MKS, polski producent oprogramowania antywirusowego, chce odzyskać utraconą pozycję i podbić zagraniczne rynki. Ostra walka z globalnymi gigantami czeka go na razie w Polsce.
– Może ktoś napisze kiedyś książkę „Być jak Mateusz Sell”. Może nawet zrobię to sam, jak będę miał chwilę czasu... – uśmiecha się Mateusz Sell, 28-letni prezes firmy MKS.
Aluzja do tytułu biografii prezesa koncernu Apple – „Być jak Steve Jobs” – jest nieprzypadkowa. Tak jak twórca Apple wrócił kiedyś na fotel prezesa, by firma nie upadła, tak Mateusz Sell objął stery w MKS, by przywrócić rodzinnemu biznesowi dawną świetność.
– Musi się udać. Mam wiele pomysłów, jak sprawić, by znowu wrócić do pierwszej ligi. Szykujemy nowe produkty antywirusowe, chcemy wejść na rynek klientów posiadających komputery macintosh oraz na rynki zagraniczne. Interesują nas nie tylko odbiorcy prywatni, ale także małe i średnie firmy. Najpierw Europa, potem Stany Zjednoczone – mówi Mateusz Sell.
Mks_vir, legendarny program antywirusowy, zna niemal każdy, kto w latach 90. zetknął się z komputerem.

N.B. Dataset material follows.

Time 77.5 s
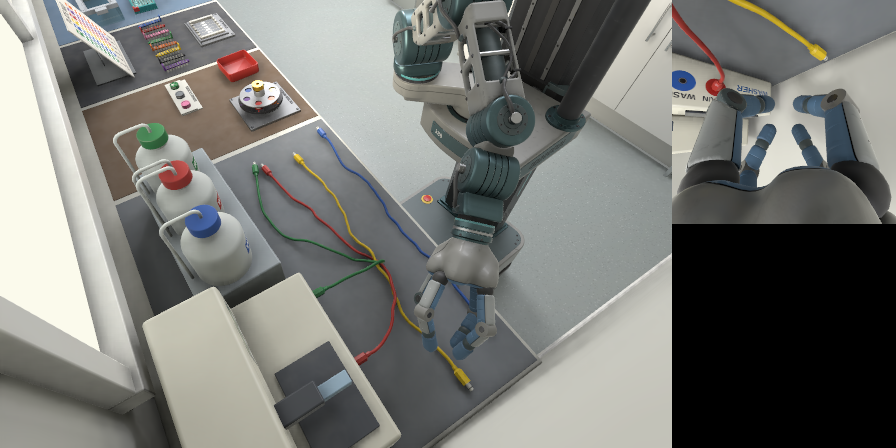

W połowie lat 80. stworzył go Marek Sell, ojciec Mateusza. Idealnie trafił w swój czas – w ostatniej dekadzie XX w. w polskich domach pojawiały się pierwsze komputery, a wraz nimi wirusy. Na początku aktualizacje przekazywano sobie na dyskietkach. Prawdziwy wysyp rozmaitych robaków i innych wirusów pojawił się wraz z upowszechnieniem internetu. Ale wtedy błyskawicznie wyrosła też konkurencja – na polskim rynku zaroiło się od globalnych i europejskich graczy.
MKS wciąż radził sobie dobrze. Roczne obroty firmy wahały się wówczas między 12 a 15 mln zł, podczas gdy cały rynek był wart cztery, pięć razy więcej. Dziś jego wartość przekracza 180 mln zł, a przychody MKS zaledwie 1,5 mln zł. Od kilku lat firma przynosi straty.

Nieoczekiwana zmiana

Problemy zaczęły się sześć lat temu, po śmierci Marka Sella. Część załogi razem z prezesem Włodzimierzem Banaszakiem odeszła do należącej do jego żony konkurencyjnej firmy ArcaBit. MKS zarzucił byłemu prezesowi m.in. kradzież kodów źródłowych mks_vir i wystąpił na drogę sądową. ArcaBit odpowiedział pozwami o zwrot zaległych należności. Sądy dotąd nie rozstrzygnęły sporu. W efekcie MKS stracił swoją dawną pozycję i wpadł w tarapaty.
Dziś obie strony są już mocno zmęczone sporem.
– Nie musimy ich już odzyskiwać – mówi o kodach Mateusz Sell.
I dodaje: – Rozwinęliśmy swoje kody i dysponujemy rozwiązaniami bardziej zaawansowanymi niż te ArcaBitu.
– Sprawa jest skomplikowana. Chcieliśmy się dogadać i to zakończyć. Ale się nie udało. Szkoda. Od dawna już tym jednak nie żyjemy, tylko robimy swoje – mówi Grzegorz Michałek, udziałowiec ArcaBit.
Z Włodzimierzem Banaszakiem, byłym prezesem MKS, nie udało się nam skontaktować.